Hillary Rodham Clinton's e-mails give insight into the former secretary of state's office. But the first batch of messages released did not appear to support accusations made against the presidential hopeful.

https://p.dw.com/p/1FVIh
Hillary Clinton mit Handy
Image: Reuters/K. Lamarque

E-mails show that Clinton's aides had fretted over how the media and members of the Republican Party would portray her after a 2012 attack in Benghazi that killed the US ambassador to Libya and three other Americans. In March, it emerged that Clinton used a private account as secretary of state from 2009 to 2013, though the 2016 Democratic frontrunner said the server had "numerous safeguards."

The State Department released 296 e-mails totaling 900 pages and covering January 2011 to December 2012 on Friday The e-mails deal with Libya and the September 11, 2012, attacks on a US diplomatic compound and CIA base in Benghazi.

The official description of the attackers' motivation has become important as Republicans have attempted to make political hay following the assault. The messages didn't appear to support nearly three years of accusations that the former senator and first lady had downplayed terrorism - nor indicate that Clinton's decisions resulted in weak security, as Republicans have alleged.
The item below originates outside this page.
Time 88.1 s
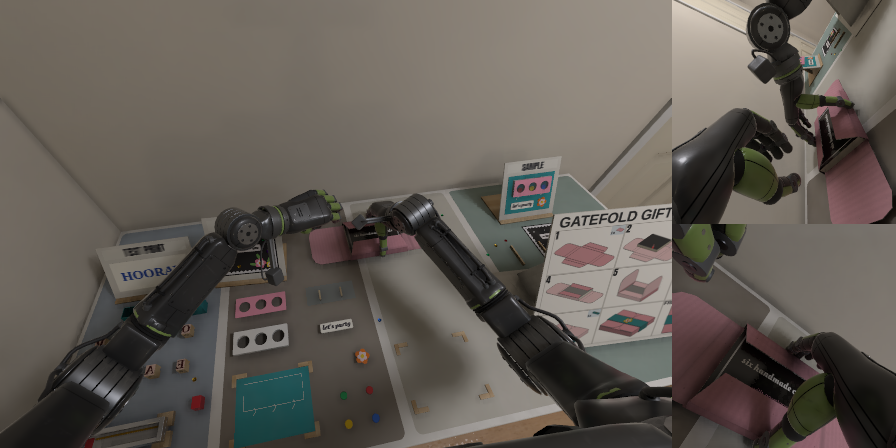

"I'll be nursing my cracked head and cheering you on as you 'remain calm and carry on,'" she wrote Deputy Secretary of State Tom Nides, who attended the hearings after she fell in 2012. "What doesn't kill you, makes you stronger (as I have rationalized for years) so just survive and you'll have triumphed."

Thousands to come

When the attack occurred, US President Barack Obama was battling Mitt Romney for re-election. His administration initially called the assaults a protest against an anti-Islam film posted on the Internet.

Republicans quickly criticized Susan Rice, the US ambassador to the United Nations at the time, for repeating the claim on Sunday TV political talk shows after new intelligence indicated that terror groups had plotted the attacks. Various congressional probes into Benghazi launched by Republican have produced little damaging evidence to administration officials.

A judge ordered the State Department to release e-mails in batches rather than all next year, as the agency had initially proposed. The other approximately 44,700 emails will be released over the next several months. Clinton or her aides have deleted another 30,000 e-mails termed as personal from the same private account, causing Republicans in Congress to accuse her of picking and choosing what she wants to make public.